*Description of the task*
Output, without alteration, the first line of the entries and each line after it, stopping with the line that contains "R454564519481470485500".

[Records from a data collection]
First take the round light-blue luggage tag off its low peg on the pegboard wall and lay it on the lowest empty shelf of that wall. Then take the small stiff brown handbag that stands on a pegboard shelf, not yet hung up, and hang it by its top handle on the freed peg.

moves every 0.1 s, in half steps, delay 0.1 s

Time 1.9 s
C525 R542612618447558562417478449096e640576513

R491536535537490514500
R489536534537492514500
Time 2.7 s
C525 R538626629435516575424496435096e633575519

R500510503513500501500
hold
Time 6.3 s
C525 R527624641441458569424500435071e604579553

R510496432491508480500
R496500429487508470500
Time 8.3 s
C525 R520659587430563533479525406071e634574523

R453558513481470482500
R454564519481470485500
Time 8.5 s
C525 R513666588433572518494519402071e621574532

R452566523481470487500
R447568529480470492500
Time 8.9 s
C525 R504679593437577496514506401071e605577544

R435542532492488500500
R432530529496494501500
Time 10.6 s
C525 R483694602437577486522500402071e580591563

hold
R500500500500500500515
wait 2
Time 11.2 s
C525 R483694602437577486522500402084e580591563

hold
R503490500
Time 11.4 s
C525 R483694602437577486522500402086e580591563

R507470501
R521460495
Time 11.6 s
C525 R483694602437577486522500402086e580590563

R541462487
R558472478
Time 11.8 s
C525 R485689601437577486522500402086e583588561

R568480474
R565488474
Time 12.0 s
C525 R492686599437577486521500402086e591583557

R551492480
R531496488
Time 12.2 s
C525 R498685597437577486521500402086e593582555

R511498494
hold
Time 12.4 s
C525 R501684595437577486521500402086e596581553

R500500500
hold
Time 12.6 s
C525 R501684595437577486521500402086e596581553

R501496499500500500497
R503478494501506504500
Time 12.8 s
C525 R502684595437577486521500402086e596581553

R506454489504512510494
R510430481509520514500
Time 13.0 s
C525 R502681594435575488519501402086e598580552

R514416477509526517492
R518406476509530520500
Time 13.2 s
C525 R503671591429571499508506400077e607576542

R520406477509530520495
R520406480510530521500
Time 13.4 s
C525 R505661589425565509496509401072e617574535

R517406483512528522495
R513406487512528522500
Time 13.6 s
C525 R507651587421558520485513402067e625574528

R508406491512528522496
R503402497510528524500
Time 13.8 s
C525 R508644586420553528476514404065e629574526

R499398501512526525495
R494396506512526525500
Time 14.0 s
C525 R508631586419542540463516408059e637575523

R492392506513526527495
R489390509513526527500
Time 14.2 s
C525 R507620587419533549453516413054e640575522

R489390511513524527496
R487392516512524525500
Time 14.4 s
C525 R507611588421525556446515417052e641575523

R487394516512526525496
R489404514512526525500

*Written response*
First take the round light-blue luggage tag off its low peg on the pegboard wall and lay it on the lowest empty shelf of that wall. Then take the small stiff brown handbag that stands on a pegboard shelf, not yet hung up, and hang it by its top handle on the freed peg.

moves every 0.1 s, in half steps, delay 0.1 s

Time 1.9 s
C525 R542612618447558562417478449096e640576513

R491536535537490514500
R489536534537492514500
Time 2.7 s
C525 R538626629435516575424496435096e633575519

R500510503513500501500
hold
Time 6.3 s
C525 R527624641441458569424500435071e604579553

R510496432491508480500
R496500429487508470500
Time 8.3 s
C525 R520659587430563533479525406071e634574523

R453558513481470482500
R454564519481470485500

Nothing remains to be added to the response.